Eric J. Goldberg, Ph.D.
March 25, 2025, 7:30 p.m.
Trogner Presentation Room

Eric J. Goldberg, Ph.D., professor of history at Massachusetts Institute of Technology (MIT), will deliver a talk entitled, “Soldiers, Rapine, and the Decline of an Empire.” In his talk, Goldberg will discuss the Frankish ruler Charlemagne (768–814) and his dynasty, the Carolingians, who conquered the peoples of Europe and created an empire.

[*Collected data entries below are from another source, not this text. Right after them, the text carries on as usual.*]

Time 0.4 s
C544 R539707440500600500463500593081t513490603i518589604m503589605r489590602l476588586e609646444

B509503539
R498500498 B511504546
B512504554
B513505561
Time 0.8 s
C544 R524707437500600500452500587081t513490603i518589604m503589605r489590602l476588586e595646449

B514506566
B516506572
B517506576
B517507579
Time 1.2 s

The Carolingian empire entered a period of political and military crisis during the later ninth century and abruptly came to an end in the year 888. Historians have proposed a range of explanations for the decline this empire: the incompetence of Charlemagne’s descendants and their squandering of royal lands, their failure to drive out the Vikings or curb the growing power of the Frankish “feudal” magnates, their misfortunes with premature royal deaths and childless marriages.

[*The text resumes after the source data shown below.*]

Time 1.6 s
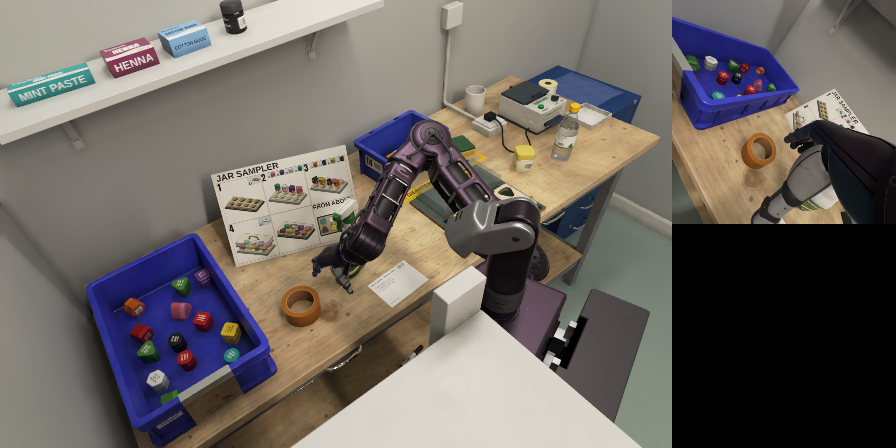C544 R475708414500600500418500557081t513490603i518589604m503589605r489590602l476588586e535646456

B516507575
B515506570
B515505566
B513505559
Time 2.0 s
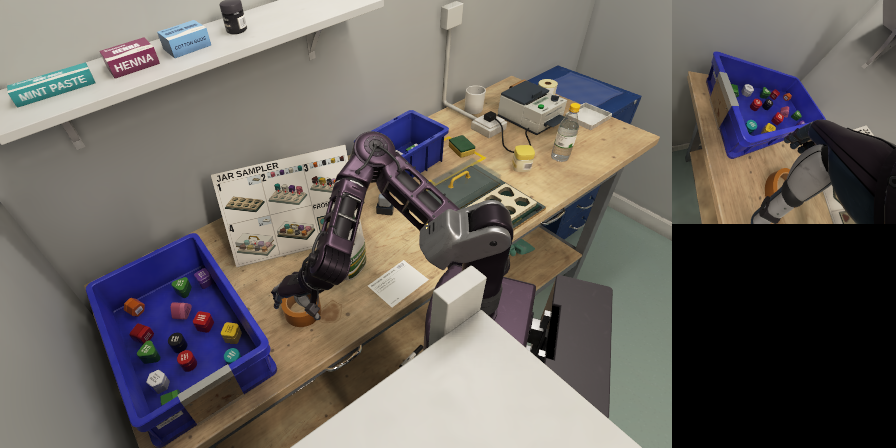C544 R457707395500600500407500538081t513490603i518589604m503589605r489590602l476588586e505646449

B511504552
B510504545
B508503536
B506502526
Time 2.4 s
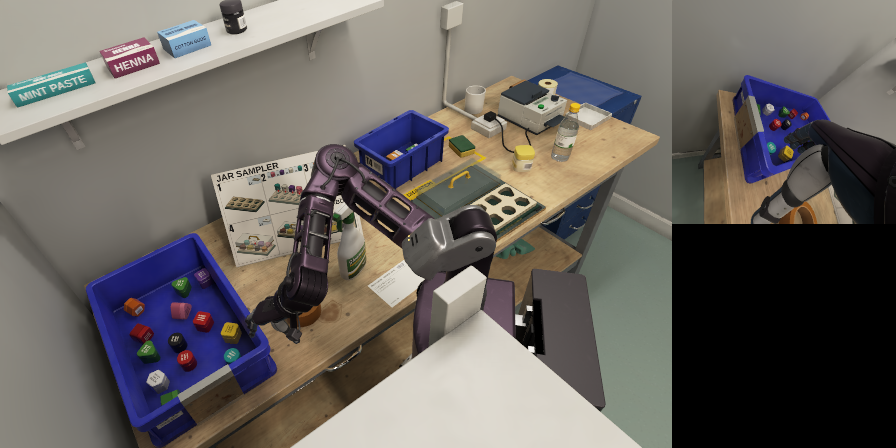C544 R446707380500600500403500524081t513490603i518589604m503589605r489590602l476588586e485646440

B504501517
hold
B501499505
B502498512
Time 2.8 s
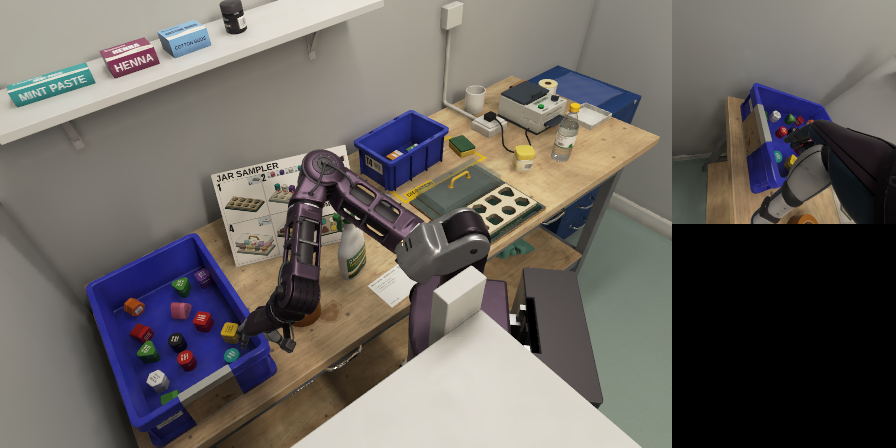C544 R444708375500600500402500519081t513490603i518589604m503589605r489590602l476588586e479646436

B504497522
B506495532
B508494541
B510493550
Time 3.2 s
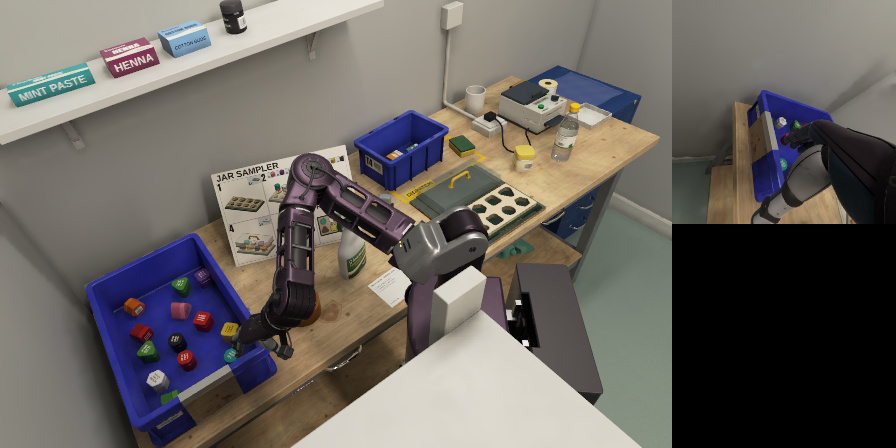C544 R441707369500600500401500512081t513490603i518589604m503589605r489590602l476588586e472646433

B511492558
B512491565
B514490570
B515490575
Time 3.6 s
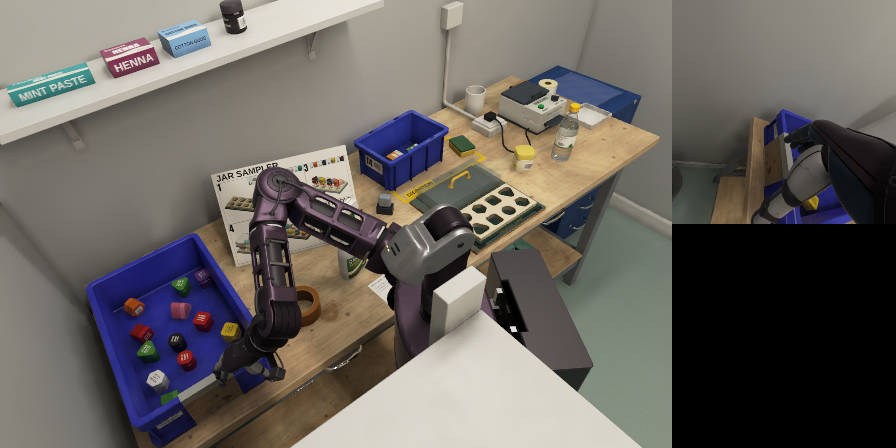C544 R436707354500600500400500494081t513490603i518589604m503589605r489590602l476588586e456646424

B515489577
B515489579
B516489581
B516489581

Goldberg’s talk proposes an alternative explanation: the inability of Charlemagne’s descendants to supply their armies. Fundamental transformations in Frankish warfare made it increasingly difficult for the later Carolingians to feed their soldiers and horses and maintain discipline among their troops. The result was a mounting epidemic of Frankish soldiers seizing supplies from their fellow countrymen and committing acts of violence against them. Kings and chroniclers referred to such alarming behavior as “rapine,” a technical term that went back to Roman law and described illegal requestions committed by men in the army. The late Carolingians never found a solution to the problem of rapine committed by their soldiers. Rapine ultimately undermined the legitimacy of the Carolingian dynasty and led to the breakup of their empire.

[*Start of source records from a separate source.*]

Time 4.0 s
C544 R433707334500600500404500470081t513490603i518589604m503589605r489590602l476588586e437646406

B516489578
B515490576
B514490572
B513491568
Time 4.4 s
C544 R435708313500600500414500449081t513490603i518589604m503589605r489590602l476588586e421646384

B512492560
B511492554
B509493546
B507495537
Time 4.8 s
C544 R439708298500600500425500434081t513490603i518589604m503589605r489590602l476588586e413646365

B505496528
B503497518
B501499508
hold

A specialist in the history of Late Antiquity and the Early Middle Ages, Goldberg’s research focuses on the politics and culture of the Merovingian, Carolingian, and Anglo-Saxon worlds. His first book, “Struggle for Empire: Kingship and Conflict under Louis the German, 817-876,” offers the first study in English of the reign of Charlemagne’s grandson, Louis the German (840-876). His second book, “In the Manner of the Franks: Hunting, Kingship, and Masculinity in Early Medieval Europe” explores the fascinating and little-understood history of hunting from the late Roman empire to the turn of the first millennium.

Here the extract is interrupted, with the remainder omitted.